Tem que ser alegre?
Vivemos em um mundo triste, excludente, injusto e miserável, mas que cinicamente não admite a tristeza. A regra para o bom conviver em sociedade é o "alto-astral", o bom humor, o pensamento positivo, mesmo que todos esses muitas vezes sejam forçados e fingidos. De repente a vida fez jus à sua vocação de teatro e, ao invés de sermos autênticos, encenamos...
Quem nunca conviveu em uma empresa submetido aos ditames de um RH? Nas minhas experiências, constam passagens bizarras. Chegava-se ao ponto de proibir o uso de certas palavras. "Problema" deveria ser substituído por "oportunidade", por exemplo... As equipes de trabalho tinham rituais e musiquinhas que deviam executar para abrir os turnos. Ah, não era obrigatório, mas sempre salutar andar alegre e sorrindo. Isso podia contar pontos na tua avaliação. Os colegas de trabalho? Mesmo a se esfaquearem pelas costas, "integração" sempre... Uma vez uma supervisora me constrangeu a fazer o horário de almoço (que era o meu intervalo) obrigatoriamente junto com a turma, para me unir mais à "equipe". Eu só queria comer mais cedo e em paz. Só queria, ao menos durante uma hora de um longo expediente, um pouco de individualidade...
Outro universo no qual é regra ser alegre para ter amigos, comentários e "curtidas" é o do Facebook. Lá a melancolia, mesmo que eventual, é execrada. Prosperam as pessoas queridas e positivas, que postam "bom dia, boa tarde e boa noite" em mensagens fofas, de preferência com bichinhos. Eu também adoro bichinhos, mas alguém pode ser assim o tempo inteiro? Não. Eu tinha cerca de 200 amigos. Quando postava meus textos e reflexões, meio sentidas, só seis, muito próximos, curtiram. O restante ignorava solenemente e, quando não publicava as bobagens supracitadas, fazia uma autopromoção de suas pessoas, com toda a falsidade que lhes cabia. Exclui o meu perfil.
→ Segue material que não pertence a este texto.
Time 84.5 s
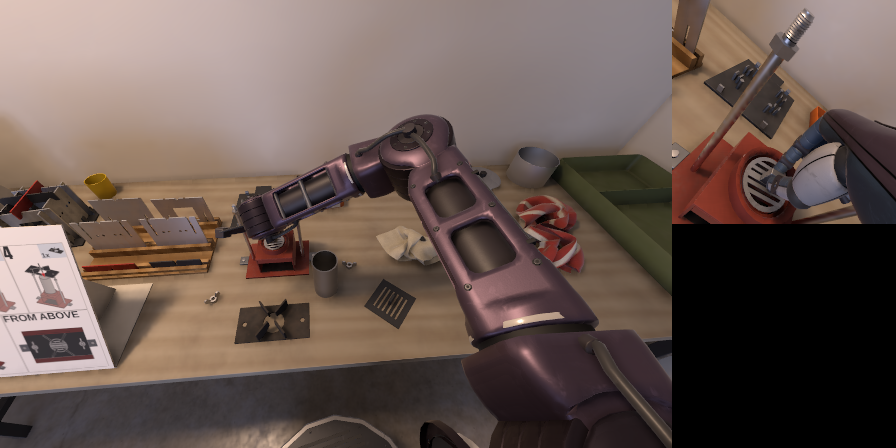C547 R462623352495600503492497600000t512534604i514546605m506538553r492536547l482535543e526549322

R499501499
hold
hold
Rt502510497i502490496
Chega disso.
Por último, uma tribo que muito me incomoda é a do futebol. Tem que ser fanático, tem que ser "torcida", dissolver sua identidade numa turba ensandecida, sem rumo. Todos ufanistas, delirantemente felizes, gritos de guerra, danças, pulos. Beijar a camiseta, vestir-se com a bandeira... Entre os pares somos "nós", enquanto os adversários são "eles". Tudo regado a muito álcool nos estádios, claro, antes da pandemia. Agora a cervejinha se bebe em casa mesmo e, se o time perder, depois se desconta nos outros... Aí acabou a euforia. Claro, nem todos, sejamos sensatos. Mas o entusiasmo só existe na vitória. A "flauta" do dia seguinte, no adversário que perdeu ontem, é uma forma de ódio velado.
Fico com Augusto dos Anjos, que no seu poema "Eterna Mágoa", diz mais ou menos isso:
O homem sobre quem caiu a praga
Da tristeza do mundo, o homem que é triste
Para todos os séculos existe
E nunca mais o seu pesar se apaga...
E serei verdadeiramente alegre, somente quando me sentir, de fato, bem. E, quando não, vou chorar minhas mágoas com toda a razão, o quanto quiser. Não vou abrir mão da minha humanidade e sensibilidade por conta das pressões de um sistema que quer nos moldar a seu bel-prazer. Nem que isso doa. Não tenho que ser alegre, não.